So. Three young friends in Detroit have been making a killing with burglaries. Rocky (Jane Levy) has very good reasons to escape her hellish home existence, so we establish sympathy for her even though she's breaking the law. Alex (Dylan Minnette) has the conscience, but he also has all of the home security codes the team requires because he just happens to be the son of the security CEO (which ought to make any viewer with a home security system quite nervous). And Money (Daniel Zovatto) delights in petty and vulgar acts of vandalism while on the job, so he's the one you're not supposed to like at all.
"The word" has it that a disabled Gulf War veteran (Stephen Lang of AVATAR and all the sequels nobody really asked for but which we're going to get anyway, whose character is otherwise unnamed) is sitting on a mountain of cash after prevailing in a wrongful death lawsuit involving his own daughter. Oh, and he lives in an otherwise abandoned area of the city that the cops don't even bother patrolling. It seems all for the better that the man turns out to be completely blind, vicious Rottweiler or not. All together now... "What could possibly go wrong?" Cue Murphy.
The actual film could have gone wrong in so many ways, but director Fede Alvarez (EVIL DEAD redux) has an iron grip on the intensity once the clueless trio blunders into the blind man's clutches. They haven't factored in that the loss of one sense heightens the remaining ones; or that the man in question is a highly-trained combat soldier who knows exactly how to deal with threats.
For a pure, raw survival thriller, DON'T BREATHE rubs shoulders with GREEN ROOM itself in effect (yep, right down to the dog), if not necessarily plausibility... but you don't get to think about the latter till later. Hindsight will acknowledge a couple of unlikely lucky breaks keyed to make the audience gasp while allowing the story to continue, but the predicaments themselves will almost certainly cause the viewer to live up to the movie's title, even if one of them was cribbed directly from THE LOST WORLD: JURASSIC PARK. Tell me that the slowly cracking glass doesn't work anymore.

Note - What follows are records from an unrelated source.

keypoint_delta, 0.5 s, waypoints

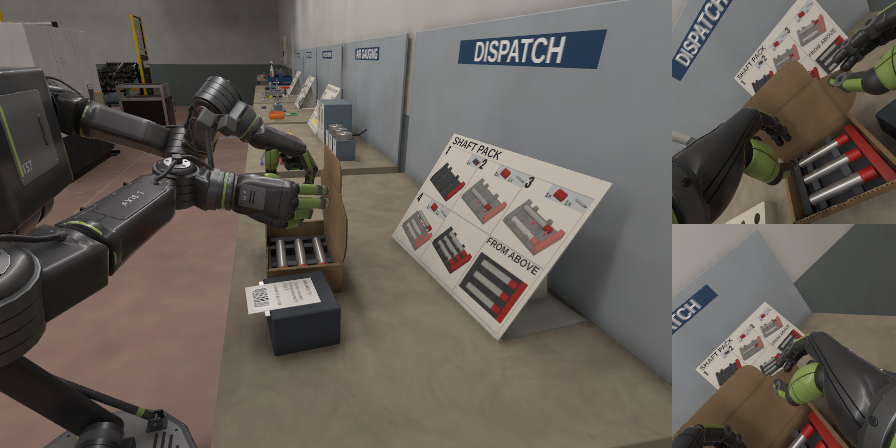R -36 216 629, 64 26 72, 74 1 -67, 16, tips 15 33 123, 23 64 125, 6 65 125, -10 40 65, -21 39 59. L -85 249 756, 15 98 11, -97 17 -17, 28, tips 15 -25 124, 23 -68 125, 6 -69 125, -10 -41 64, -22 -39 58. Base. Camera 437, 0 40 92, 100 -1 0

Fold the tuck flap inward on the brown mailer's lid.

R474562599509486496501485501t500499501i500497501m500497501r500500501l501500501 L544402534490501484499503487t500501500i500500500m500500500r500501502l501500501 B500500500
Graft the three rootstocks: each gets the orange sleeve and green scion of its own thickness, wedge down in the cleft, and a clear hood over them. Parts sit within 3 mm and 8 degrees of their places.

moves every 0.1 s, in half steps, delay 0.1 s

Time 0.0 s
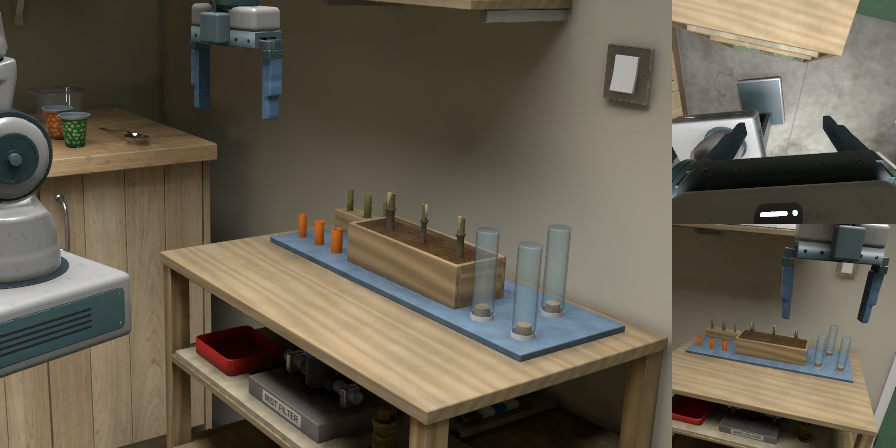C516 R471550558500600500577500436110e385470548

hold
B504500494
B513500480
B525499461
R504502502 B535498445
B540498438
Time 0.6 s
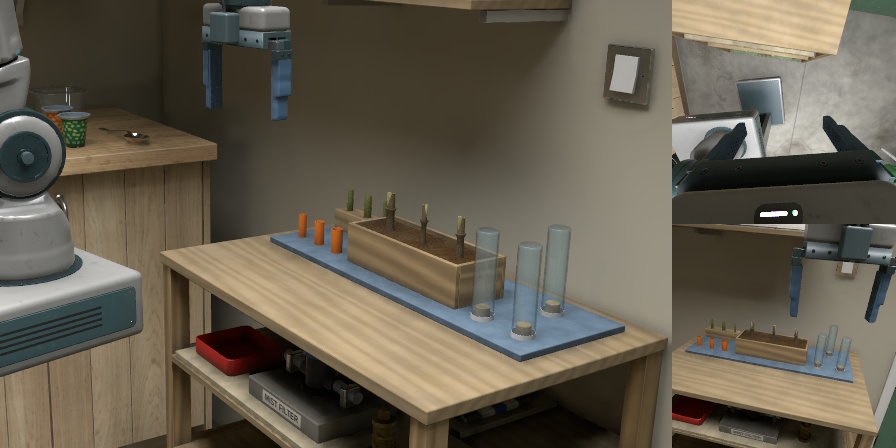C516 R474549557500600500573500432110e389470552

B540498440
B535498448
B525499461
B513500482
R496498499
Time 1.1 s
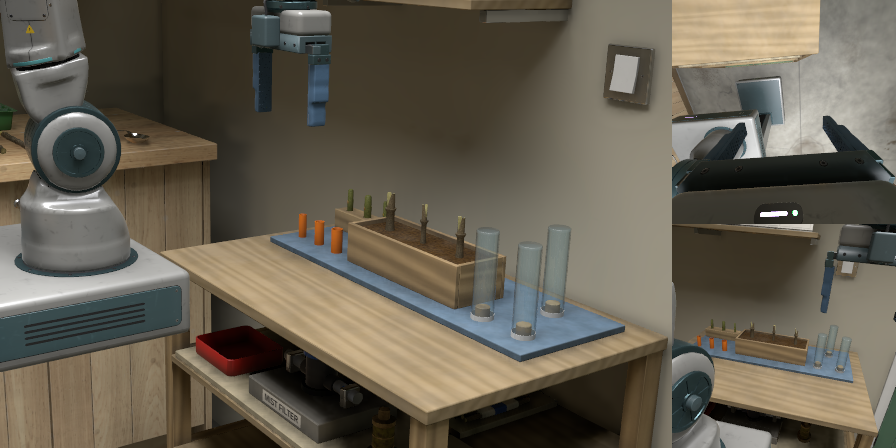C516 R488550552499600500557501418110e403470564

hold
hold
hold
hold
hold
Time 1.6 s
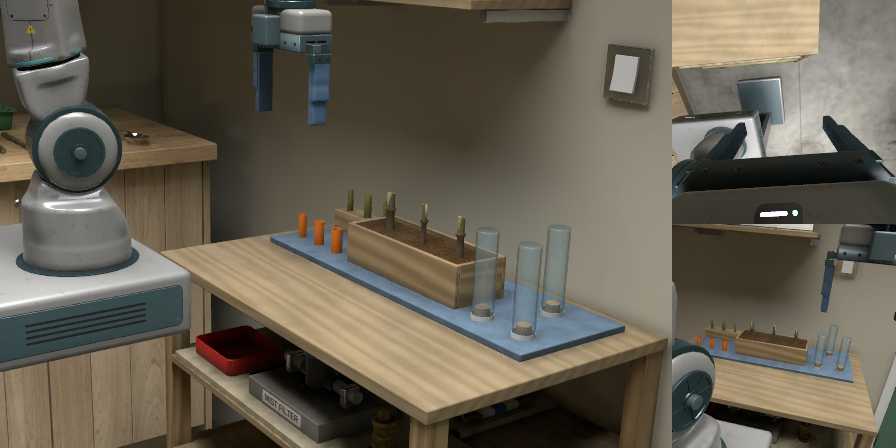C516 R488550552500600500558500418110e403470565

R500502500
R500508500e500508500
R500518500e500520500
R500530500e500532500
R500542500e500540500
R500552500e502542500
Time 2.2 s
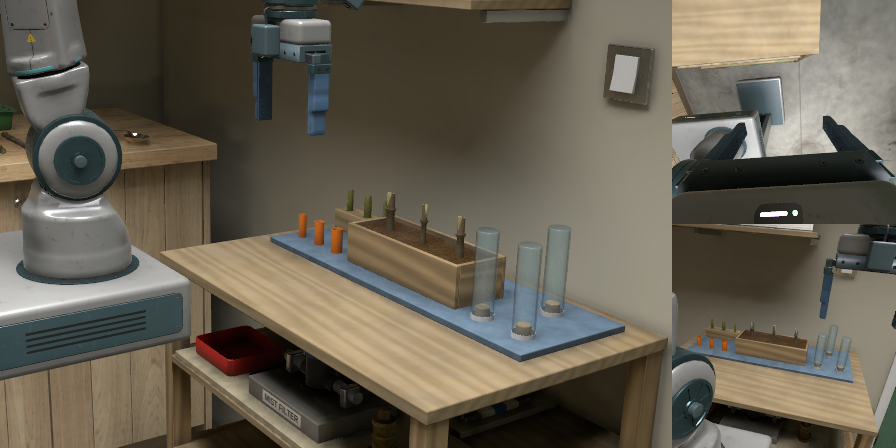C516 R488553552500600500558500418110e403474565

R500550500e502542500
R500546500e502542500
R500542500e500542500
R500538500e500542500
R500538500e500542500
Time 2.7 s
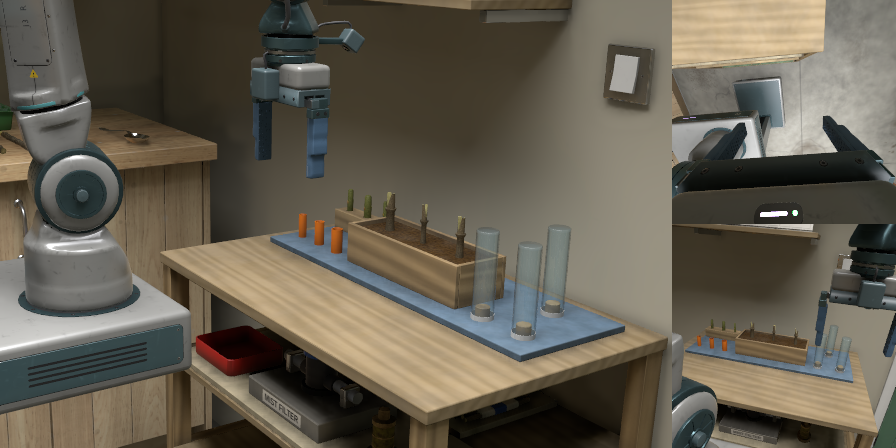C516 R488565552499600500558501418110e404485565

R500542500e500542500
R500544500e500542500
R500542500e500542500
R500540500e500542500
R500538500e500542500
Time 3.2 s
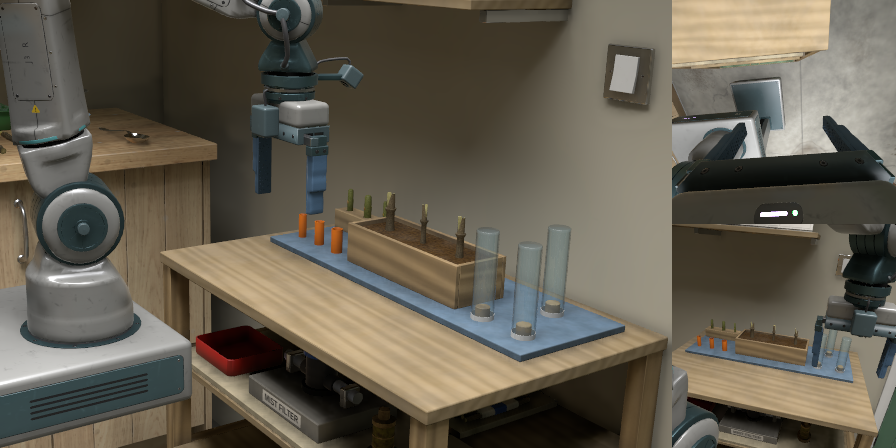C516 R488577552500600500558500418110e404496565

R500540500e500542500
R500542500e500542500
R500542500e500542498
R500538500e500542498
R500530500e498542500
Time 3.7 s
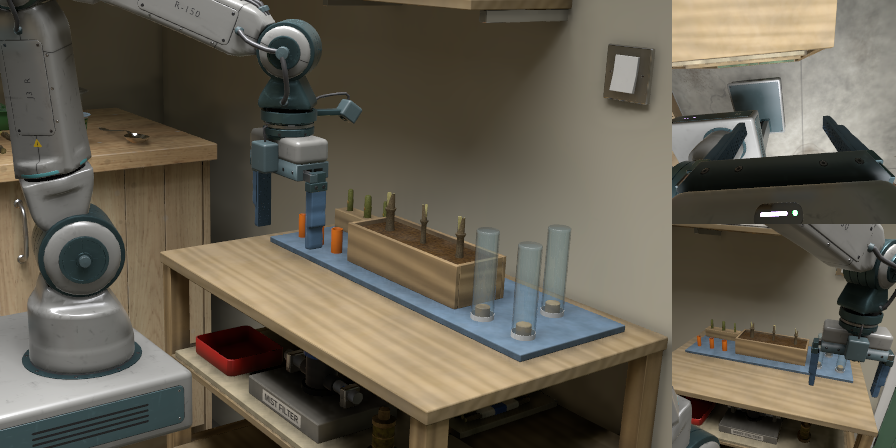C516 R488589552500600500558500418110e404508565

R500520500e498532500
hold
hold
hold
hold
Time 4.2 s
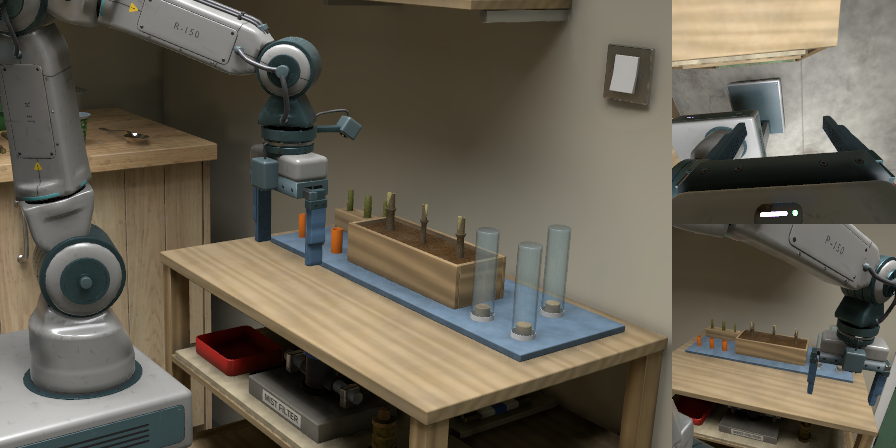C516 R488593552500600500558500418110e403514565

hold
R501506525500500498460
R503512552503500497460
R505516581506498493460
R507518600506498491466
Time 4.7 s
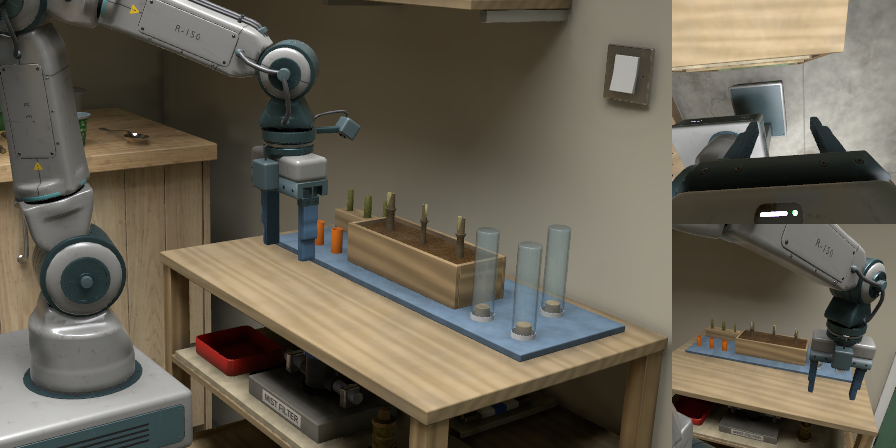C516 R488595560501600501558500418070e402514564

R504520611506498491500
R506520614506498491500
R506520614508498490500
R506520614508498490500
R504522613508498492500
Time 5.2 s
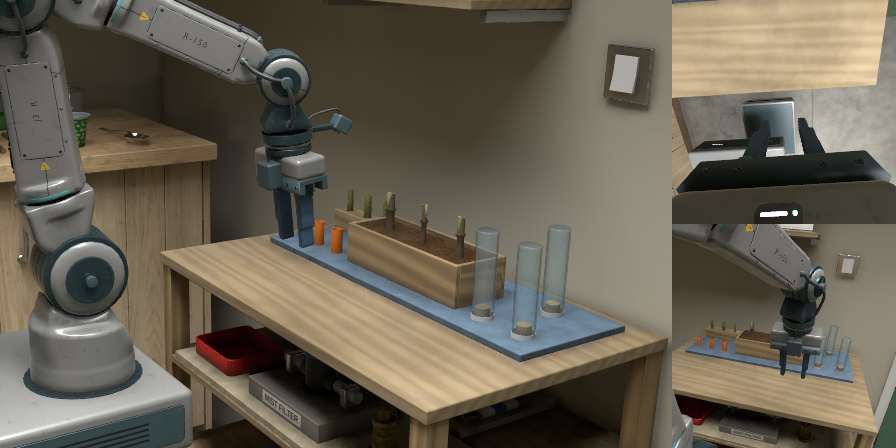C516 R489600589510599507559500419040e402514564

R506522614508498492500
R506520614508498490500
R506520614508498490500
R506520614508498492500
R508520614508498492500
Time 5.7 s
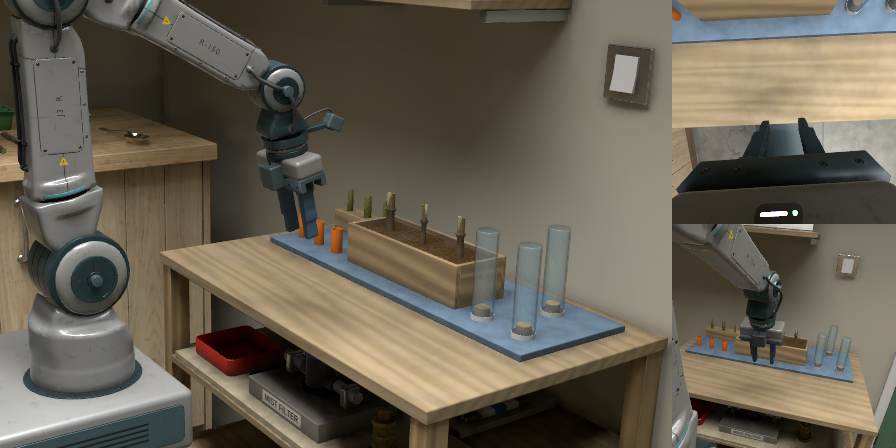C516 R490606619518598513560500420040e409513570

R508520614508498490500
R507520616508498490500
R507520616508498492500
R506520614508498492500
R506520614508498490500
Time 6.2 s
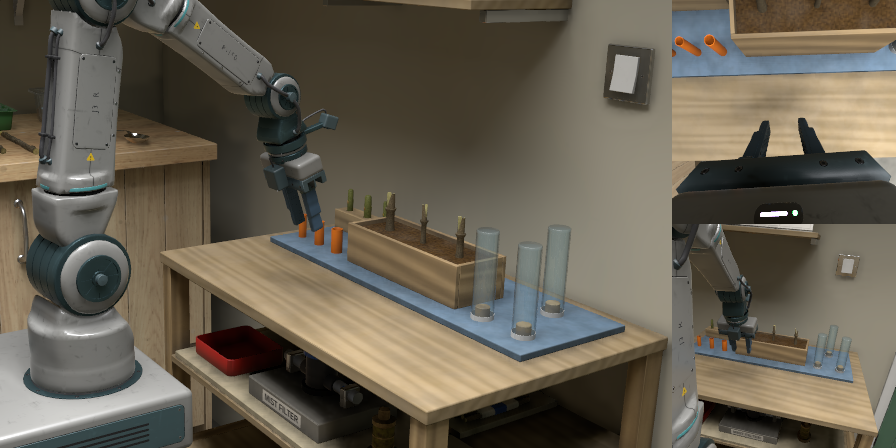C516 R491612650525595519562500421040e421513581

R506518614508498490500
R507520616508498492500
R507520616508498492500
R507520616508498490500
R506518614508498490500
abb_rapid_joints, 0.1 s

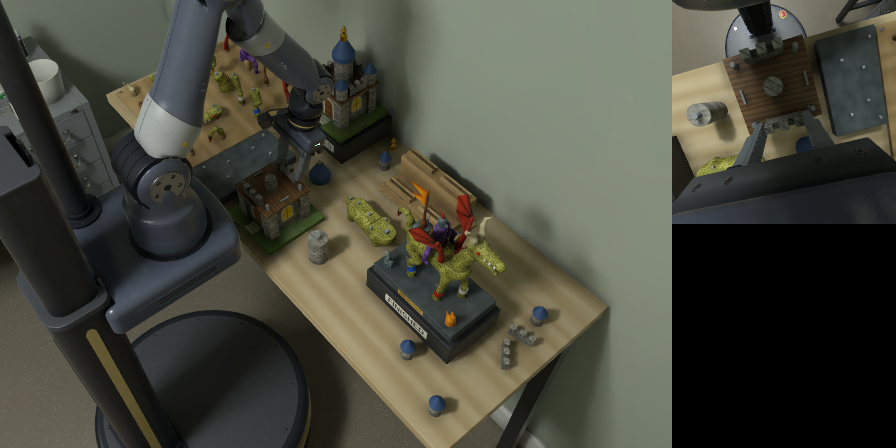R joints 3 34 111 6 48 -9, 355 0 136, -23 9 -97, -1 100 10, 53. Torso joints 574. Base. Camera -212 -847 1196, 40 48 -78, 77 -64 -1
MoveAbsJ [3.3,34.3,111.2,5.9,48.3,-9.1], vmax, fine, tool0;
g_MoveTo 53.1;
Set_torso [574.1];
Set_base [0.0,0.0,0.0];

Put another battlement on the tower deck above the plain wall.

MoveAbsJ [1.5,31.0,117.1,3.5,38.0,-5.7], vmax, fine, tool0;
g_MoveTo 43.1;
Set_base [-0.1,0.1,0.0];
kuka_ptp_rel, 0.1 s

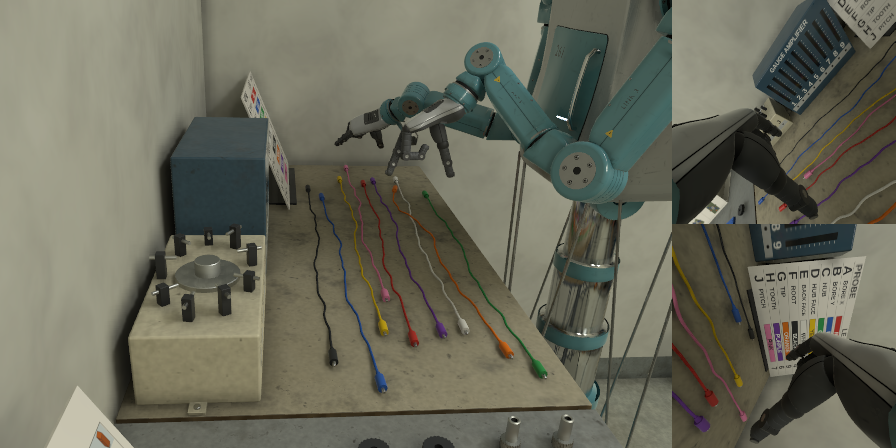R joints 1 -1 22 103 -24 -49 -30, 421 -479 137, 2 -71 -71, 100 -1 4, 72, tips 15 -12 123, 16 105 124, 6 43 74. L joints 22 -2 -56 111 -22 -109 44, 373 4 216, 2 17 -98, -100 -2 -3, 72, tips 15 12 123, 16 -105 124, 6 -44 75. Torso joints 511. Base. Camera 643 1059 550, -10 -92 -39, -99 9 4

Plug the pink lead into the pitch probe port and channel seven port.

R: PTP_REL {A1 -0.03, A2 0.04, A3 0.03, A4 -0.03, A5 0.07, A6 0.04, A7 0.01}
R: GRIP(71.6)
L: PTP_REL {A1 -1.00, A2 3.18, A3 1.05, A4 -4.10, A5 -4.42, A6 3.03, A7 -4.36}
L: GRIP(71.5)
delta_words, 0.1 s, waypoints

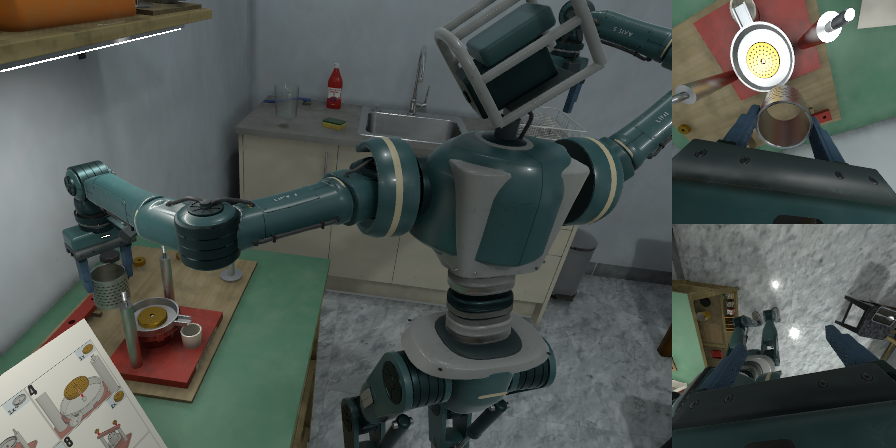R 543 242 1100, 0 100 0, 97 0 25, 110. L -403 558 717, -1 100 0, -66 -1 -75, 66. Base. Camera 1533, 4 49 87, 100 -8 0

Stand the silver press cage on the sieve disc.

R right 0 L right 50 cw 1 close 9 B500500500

Now, even if you haven't seen the actual film (which delightfully topped the weekend box office), you probably saw the trailer, which let it slip that there's even more going on downstairs in the hellhole. There certainly is, but thankfully the publicity machine stopped short of actual spoilers. Now about that other business. I won't spoil it, either, but it takes the already harsh and relentless situation into a much queasier realm, and neither Alvarez nor co-writer Rodo Sayagues could quite restrain themselves from indulging in a moment that truly pushes the limits of (yes, even in the horror field)... taste.
Okay, if you've already seen the film you're already preparing to slap me for that comment. Believe me. I don't want it to come to that.
(Sigh) I deserved that.
Seriously, though. That ONE moment had the detrimental effect of taking me out of the film momentarily (and I presume it had the same effect on the rest of the audience, as they spent the next several minutes trying to shake that off as opposed to sitting stock-still in their seats and biting their nails as they wondered how the scenario was going to turn out).
Nevertheless, the movie recovered quickly enough and responded by ratcheting the final tension up that much higher and by refusing to leave its viewers on a comforting note (no matter HOW it turns out, which I can't even hint at here).
The success of DON'T BREATHE is a reassuring step in the right direction for all fans of all things "horror."